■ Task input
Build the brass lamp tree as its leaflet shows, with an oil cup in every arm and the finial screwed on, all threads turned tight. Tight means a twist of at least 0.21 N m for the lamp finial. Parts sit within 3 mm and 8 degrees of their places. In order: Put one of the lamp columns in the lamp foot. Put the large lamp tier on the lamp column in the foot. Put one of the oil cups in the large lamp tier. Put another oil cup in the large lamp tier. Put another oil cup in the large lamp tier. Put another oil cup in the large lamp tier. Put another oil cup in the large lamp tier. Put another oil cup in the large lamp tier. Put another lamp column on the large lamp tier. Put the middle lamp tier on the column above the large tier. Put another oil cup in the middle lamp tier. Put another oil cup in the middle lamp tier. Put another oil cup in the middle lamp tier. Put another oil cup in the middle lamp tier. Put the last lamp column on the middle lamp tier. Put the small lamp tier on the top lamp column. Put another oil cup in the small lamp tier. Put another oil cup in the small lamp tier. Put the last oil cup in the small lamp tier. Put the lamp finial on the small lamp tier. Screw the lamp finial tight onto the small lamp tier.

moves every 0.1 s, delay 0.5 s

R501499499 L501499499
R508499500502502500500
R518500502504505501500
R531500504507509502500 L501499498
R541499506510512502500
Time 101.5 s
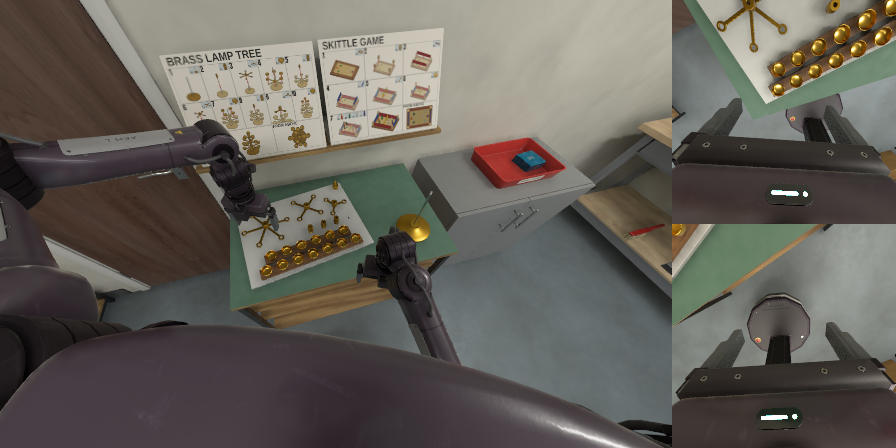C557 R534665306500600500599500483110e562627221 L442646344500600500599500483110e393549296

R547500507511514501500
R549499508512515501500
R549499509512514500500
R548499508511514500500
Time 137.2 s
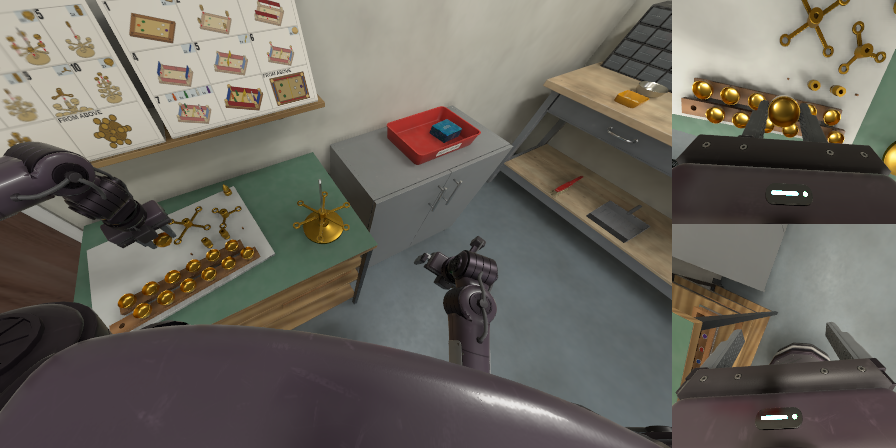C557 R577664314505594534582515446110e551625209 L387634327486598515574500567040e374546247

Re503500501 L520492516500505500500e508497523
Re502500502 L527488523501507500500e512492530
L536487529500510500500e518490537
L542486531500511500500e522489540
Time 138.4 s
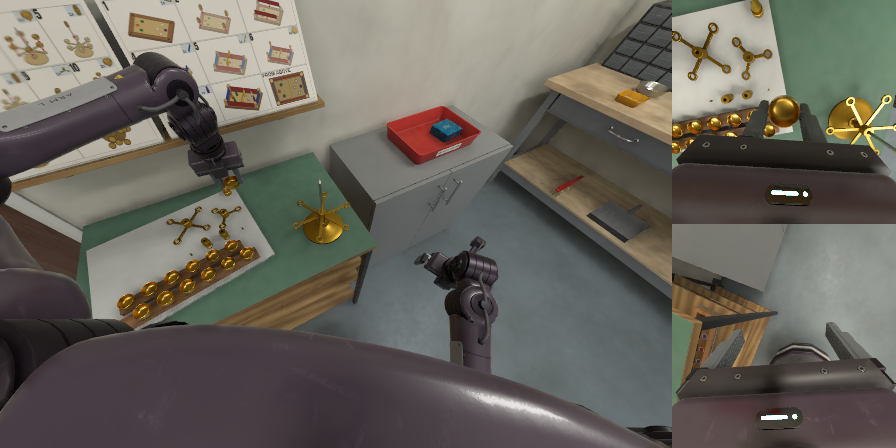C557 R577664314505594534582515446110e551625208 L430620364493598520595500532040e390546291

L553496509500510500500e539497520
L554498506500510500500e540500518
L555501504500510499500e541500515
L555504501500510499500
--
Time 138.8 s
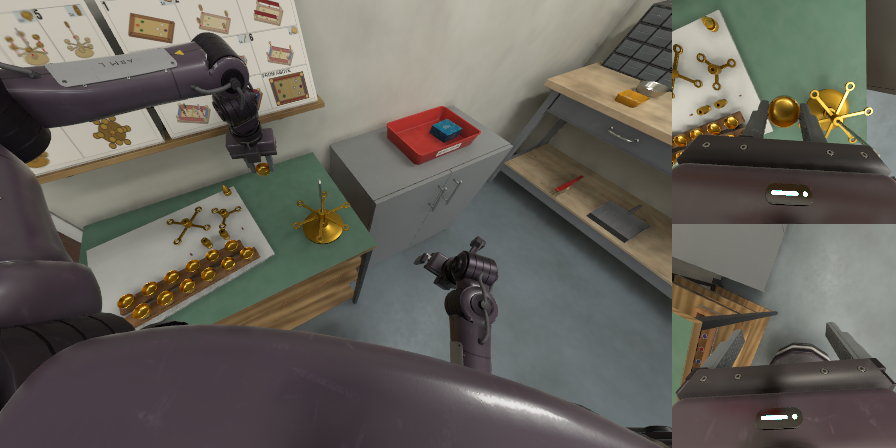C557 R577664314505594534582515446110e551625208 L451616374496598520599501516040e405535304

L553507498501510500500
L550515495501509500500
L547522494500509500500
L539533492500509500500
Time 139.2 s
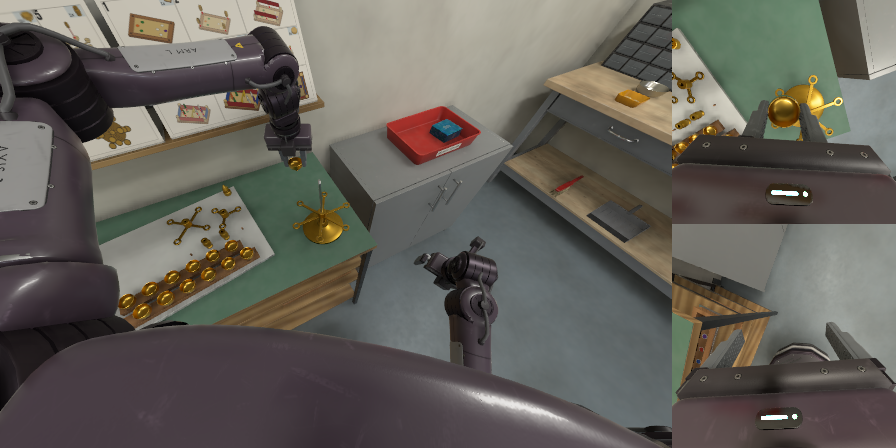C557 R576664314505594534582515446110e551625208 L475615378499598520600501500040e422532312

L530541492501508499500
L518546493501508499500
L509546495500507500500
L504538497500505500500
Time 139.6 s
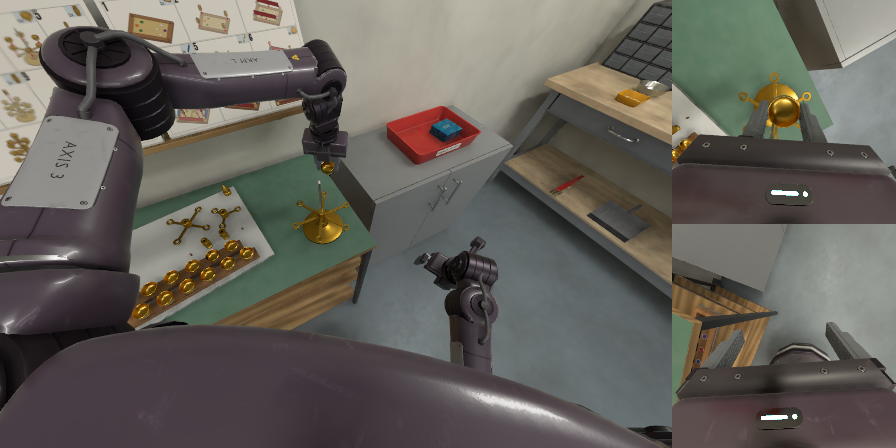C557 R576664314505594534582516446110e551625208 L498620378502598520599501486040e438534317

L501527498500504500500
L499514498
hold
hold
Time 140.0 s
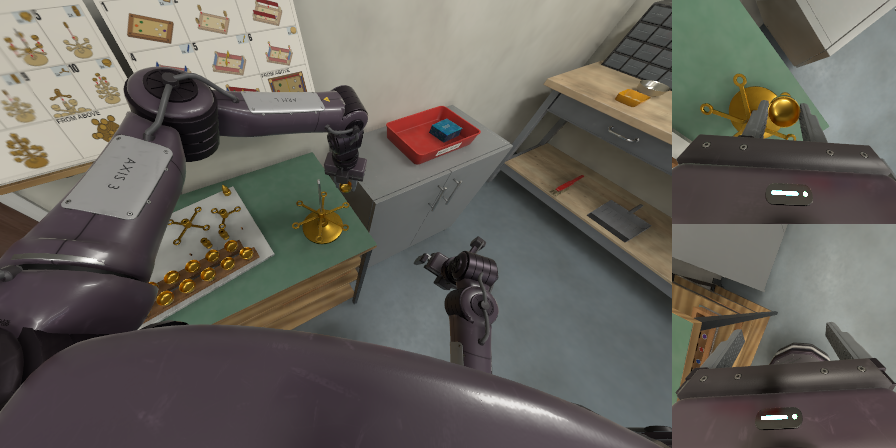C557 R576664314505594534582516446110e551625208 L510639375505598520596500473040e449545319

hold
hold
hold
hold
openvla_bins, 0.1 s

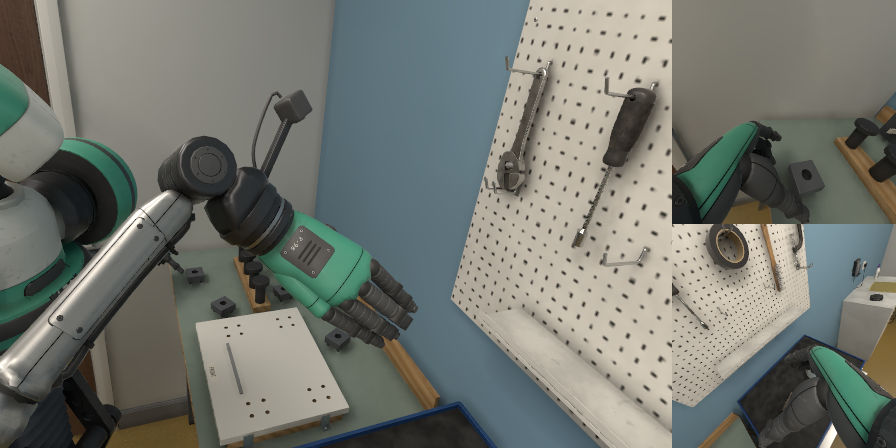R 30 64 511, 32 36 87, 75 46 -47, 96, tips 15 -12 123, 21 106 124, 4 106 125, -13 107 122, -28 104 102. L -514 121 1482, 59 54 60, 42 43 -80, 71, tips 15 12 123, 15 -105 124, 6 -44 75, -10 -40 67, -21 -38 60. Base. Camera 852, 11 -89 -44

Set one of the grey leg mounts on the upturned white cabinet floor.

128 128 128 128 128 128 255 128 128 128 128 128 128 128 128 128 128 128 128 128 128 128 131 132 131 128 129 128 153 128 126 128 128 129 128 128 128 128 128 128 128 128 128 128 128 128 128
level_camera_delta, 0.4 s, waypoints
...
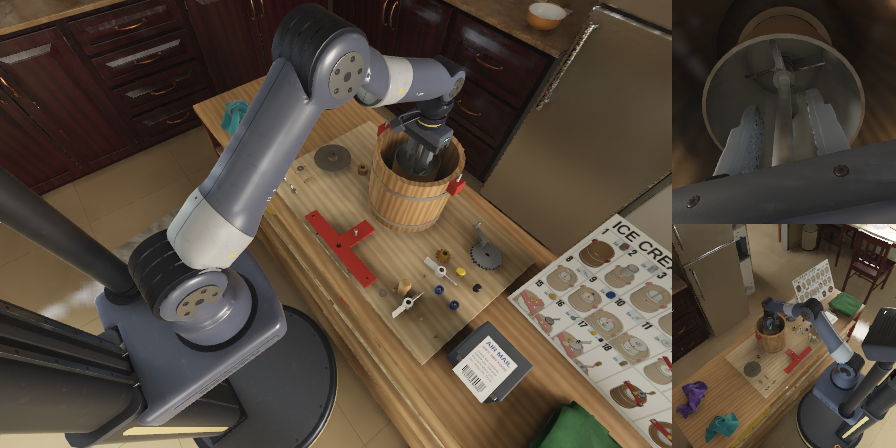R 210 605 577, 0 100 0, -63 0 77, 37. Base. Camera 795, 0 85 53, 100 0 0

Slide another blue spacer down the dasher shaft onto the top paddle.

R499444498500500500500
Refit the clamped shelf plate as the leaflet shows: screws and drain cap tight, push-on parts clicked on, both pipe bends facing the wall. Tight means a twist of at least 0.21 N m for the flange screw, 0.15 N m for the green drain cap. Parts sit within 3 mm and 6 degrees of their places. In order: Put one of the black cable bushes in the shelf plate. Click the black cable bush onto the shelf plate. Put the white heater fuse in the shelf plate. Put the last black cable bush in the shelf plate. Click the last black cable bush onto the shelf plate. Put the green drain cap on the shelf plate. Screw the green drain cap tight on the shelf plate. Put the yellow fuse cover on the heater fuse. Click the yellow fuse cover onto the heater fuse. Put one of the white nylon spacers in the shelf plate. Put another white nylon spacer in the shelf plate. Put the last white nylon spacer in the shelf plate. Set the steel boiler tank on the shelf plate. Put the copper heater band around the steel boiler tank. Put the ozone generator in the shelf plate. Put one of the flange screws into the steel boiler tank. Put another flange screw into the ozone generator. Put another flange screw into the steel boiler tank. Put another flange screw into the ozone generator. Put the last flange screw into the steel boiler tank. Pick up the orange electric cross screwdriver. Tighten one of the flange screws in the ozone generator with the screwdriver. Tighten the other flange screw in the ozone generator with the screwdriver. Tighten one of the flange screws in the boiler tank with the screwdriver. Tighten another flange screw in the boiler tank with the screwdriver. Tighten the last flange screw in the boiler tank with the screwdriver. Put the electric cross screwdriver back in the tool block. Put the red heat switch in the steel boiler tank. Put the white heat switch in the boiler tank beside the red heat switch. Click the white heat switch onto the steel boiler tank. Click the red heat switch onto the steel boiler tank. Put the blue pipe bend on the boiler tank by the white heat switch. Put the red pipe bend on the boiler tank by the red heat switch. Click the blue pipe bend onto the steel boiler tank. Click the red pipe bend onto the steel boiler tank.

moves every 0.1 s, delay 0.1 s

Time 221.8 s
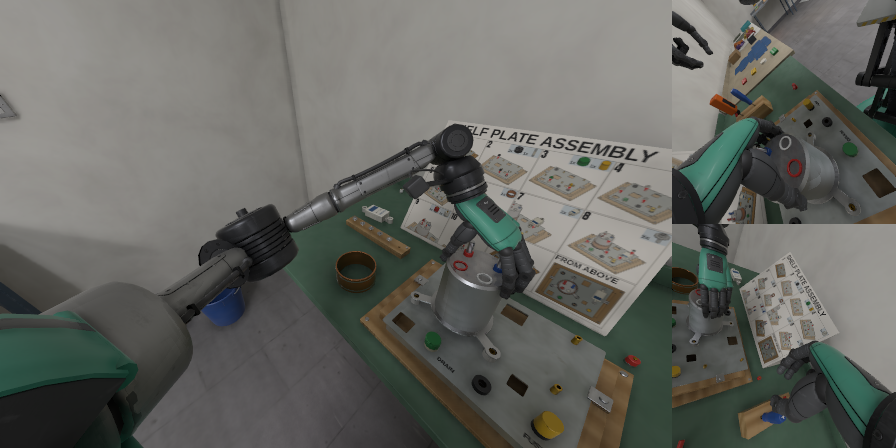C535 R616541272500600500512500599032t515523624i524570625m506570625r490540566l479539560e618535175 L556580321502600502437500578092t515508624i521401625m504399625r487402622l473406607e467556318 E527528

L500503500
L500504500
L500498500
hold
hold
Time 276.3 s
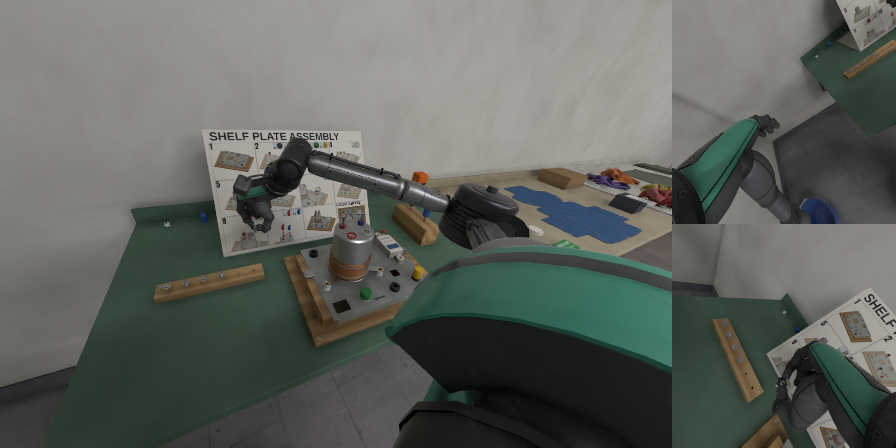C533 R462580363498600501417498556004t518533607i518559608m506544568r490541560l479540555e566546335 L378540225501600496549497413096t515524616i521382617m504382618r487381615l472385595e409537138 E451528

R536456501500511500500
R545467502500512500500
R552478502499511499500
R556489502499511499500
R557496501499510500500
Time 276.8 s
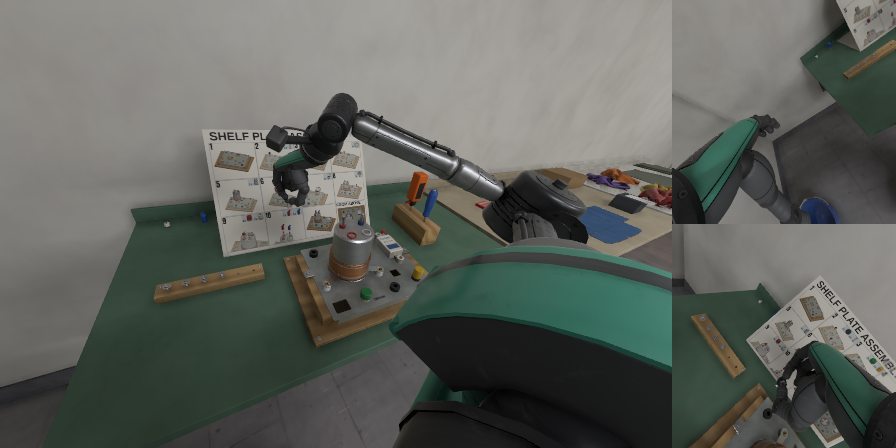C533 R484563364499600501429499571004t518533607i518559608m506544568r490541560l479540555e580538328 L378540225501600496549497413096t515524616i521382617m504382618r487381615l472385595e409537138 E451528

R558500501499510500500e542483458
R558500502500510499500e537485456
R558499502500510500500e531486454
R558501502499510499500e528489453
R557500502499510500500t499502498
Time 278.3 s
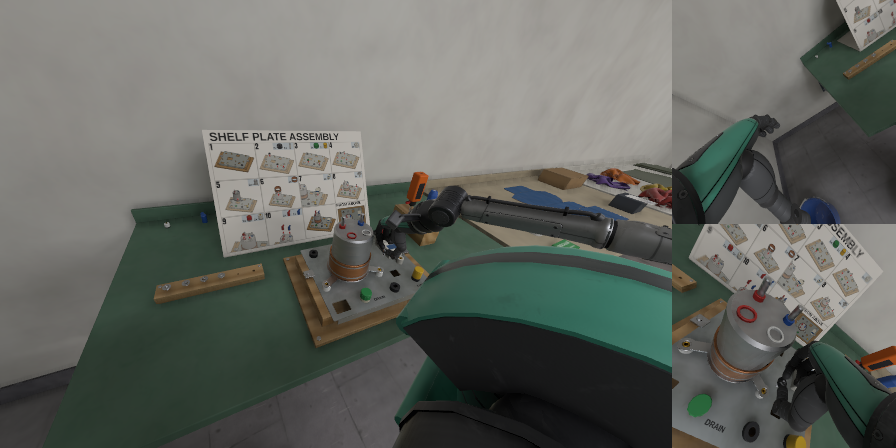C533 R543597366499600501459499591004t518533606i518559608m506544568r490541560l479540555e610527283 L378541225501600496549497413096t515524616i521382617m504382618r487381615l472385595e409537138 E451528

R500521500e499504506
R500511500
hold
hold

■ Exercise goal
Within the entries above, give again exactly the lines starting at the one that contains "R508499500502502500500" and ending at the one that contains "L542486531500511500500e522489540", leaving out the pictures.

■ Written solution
R508499500502502500500
R518500502504505501500
R531500504507509502500 L501499498
R541499506510512502500
Time 101.5 s
C557 R534665306500600500599500483110e562627221 L442646344500600500599500483110e393549296

R547500507511514501500
R549499508512515501500
R549499509512514500500
R548499508511514500500
Time 137.2 s
C557 R577664314505594534582515446110e551625209 L387634327486598515574500567040e374546247

Re503500501 L520492516500505500500e508497523
Re502500502 L527488523501507500500e512492530
L536487529500510500500e518490537
L542486531500511500500e522489540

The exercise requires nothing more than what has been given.